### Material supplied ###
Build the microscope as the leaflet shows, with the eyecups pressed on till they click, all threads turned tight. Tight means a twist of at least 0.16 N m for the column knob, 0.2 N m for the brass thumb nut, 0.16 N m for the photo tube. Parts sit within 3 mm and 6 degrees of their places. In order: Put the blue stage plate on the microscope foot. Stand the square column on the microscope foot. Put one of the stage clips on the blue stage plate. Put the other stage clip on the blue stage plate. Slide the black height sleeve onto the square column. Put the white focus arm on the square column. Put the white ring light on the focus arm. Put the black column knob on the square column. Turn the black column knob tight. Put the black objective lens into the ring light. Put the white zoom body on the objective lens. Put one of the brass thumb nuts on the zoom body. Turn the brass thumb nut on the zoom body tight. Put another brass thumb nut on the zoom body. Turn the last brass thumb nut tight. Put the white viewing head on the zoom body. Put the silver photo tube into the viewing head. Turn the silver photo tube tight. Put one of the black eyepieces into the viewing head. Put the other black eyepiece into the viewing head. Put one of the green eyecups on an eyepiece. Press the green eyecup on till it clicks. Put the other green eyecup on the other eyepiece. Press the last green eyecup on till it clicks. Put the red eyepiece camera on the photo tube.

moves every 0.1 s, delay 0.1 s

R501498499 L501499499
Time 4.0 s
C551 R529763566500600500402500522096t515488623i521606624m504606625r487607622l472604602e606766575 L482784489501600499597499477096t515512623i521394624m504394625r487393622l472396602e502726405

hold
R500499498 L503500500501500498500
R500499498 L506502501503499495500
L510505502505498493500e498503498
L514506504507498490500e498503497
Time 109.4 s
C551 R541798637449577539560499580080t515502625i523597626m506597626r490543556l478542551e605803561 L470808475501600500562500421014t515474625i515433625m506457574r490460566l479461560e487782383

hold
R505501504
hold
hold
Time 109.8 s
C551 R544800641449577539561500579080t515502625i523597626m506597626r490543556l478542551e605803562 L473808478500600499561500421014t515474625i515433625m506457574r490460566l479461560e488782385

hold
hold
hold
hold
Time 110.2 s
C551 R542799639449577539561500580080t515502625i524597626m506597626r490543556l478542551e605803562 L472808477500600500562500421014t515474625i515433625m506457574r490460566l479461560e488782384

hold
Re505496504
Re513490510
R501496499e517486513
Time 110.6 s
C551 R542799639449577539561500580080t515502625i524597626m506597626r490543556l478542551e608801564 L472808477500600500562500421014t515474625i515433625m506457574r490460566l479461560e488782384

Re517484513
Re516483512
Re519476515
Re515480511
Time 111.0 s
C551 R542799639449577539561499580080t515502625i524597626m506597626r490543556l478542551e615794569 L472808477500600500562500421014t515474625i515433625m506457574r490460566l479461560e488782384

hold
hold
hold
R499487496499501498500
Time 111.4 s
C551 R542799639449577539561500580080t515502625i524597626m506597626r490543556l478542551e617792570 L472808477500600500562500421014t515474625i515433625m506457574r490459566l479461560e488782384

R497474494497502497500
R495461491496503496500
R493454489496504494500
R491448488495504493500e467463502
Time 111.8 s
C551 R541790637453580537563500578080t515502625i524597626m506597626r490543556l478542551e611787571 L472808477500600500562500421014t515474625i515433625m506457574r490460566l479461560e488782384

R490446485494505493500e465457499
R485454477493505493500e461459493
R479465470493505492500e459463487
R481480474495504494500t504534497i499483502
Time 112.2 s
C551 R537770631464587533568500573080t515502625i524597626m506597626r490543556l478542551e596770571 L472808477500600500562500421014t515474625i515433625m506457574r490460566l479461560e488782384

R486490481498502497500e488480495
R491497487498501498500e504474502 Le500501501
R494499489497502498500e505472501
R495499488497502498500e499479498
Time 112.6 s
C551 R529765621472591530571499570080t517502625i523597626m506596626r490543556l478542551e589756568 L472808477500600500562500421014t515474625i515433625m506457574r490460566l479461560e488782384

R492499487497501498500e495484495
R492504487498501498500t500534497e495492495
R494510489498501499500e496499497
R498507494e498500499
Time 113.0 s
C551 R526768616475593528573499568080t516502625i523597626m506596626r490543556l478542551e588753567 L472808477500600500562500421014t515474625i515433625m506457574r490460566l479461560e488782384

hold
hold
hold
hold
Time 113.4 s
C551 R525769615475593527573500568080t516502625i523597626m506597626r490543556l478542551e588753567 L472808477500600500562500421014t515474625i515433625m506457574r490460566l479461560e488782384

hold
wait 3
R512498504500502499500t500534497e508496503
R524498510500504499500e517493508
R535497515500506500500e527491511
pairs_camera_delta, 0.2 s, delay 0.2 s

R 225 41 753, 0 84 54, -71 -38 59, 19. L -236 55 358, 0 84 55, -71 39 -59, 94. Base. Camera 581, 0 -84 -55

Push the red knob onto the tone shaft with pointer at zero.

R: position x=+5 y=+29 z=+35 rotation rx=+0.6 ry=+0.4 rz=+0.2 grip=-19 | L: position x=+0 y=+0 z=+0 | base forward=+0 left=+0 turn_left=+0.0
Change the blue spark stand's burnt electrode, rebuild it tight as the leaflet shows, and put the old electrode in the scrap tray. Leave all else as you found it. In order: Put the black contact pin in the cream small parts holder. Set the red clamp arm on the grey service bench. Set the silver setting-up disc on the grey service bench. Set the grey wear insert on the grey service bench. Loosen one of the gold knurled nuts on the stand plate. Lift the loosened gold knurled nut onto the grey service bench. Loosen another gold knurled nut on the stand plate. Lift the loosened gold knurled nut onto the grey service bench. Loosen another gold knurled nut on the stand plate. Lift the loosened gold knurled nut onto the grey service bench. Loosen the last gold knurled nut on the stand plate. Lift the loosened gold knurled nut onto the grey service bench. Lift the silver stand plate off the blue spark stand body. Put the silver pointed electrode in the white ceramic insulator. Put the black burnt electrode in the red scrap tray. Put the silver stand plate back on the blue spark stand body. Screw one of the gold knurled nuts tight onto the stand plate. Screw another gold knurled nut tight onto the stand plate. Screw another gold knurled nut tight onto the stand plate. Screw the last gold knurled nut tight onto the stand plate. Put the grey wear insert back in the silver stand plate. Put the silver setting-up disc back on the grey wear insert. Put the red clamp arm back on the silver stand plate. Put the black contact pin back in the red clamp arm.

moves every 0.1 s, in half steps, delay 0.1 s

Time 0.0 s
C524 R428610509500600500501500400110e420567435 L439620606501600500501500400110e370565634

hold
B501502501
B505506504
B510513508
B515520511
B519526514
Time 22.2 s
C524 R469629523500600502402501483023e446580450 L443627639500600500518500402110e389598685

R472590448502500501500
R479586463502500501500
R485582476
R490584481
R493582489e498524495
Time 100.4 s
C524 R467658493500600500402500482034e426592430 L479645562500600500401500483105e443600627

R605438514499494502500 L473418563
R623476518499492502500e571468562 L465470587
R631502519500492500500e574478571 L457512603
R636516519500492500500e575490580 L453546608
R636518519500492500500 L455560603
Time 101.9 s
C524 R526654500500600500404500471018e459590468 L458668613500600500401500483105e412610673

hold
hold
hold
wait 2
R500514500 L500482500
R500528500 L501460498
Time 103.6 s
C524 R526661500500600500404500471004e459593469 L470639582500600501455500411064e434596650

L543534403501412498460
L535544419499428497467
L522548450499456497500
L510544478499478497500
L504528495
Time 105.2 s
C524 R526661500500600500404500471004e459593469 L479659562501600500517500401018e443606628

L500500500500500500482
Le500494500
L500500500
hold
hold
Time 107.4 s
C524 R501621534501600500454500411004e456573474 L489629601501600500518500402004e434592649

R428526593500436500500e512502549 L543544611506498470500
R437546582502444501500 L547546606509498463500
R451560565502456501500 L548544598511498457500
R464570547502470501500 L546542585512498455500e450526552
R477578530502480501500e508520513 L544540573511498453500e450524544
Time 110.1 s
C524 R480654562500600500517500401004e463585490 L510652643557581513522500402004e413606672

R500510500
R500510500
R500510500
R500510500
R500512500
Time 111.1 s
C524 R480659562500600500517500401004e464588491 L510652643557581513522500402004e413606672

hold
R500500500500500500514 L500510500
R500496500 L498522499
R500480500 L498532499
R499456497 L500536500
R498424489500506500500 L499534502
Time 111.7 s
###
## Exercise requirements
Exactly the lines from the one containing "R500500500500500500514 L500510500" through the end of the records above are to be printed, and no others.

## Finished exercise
R500500500500500500514 L500510500
R500496500 L498522499
R500480500 L498532499
R499456497 L500536500
R498424489500506500500 L499534502
Time 111.7 s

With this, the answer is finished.